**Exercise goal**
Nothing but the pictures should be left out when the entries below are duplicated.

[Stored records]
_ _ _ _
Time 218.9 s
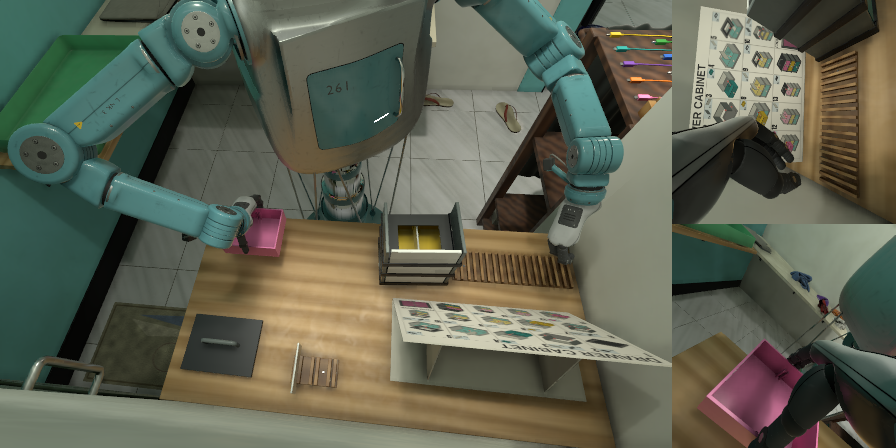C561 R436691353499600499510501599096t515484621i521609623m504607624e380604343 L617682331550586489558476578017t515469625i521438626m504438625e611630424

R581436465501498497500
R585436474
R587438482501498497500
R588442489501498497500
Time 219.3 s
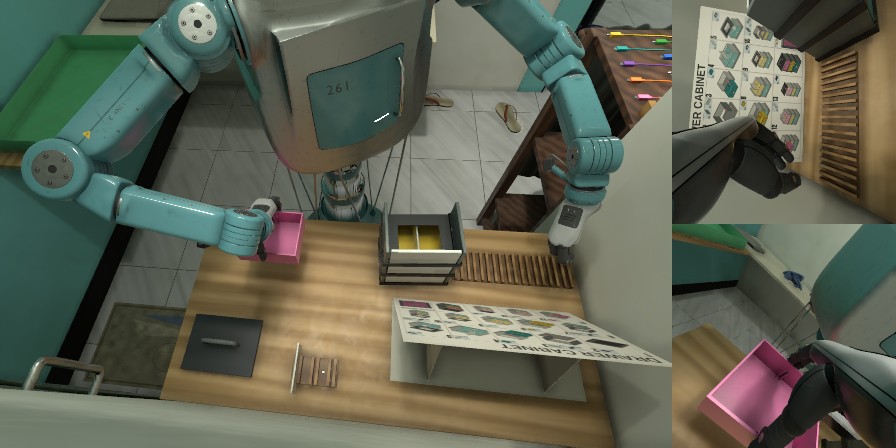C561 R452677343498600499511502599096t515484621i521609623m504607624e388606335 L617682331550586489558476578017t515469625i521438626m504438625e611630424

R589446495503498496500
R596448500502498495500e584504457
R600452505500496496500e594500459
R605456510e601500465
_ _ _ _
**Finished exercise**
Time 218.9 s
C561 R436691353499600499510501599096t515484621i521609623m504607624e380604343 L617682331550586489558476578017t515469625i521438626m504438625e611630424

R581436465501498497500
R585436474
R587438482501498497500
R588442489501498497500
Time 219.3 s
C561 R452677343498600499511502599096t515484621i521609623m504607624e388606335 L617682331550586489558476578017t515469625i521438626m504438625e611630424

R589446495503498496500
R596448500502498495500e584504457
R600452505500496496500e594500459
R605456510e601500465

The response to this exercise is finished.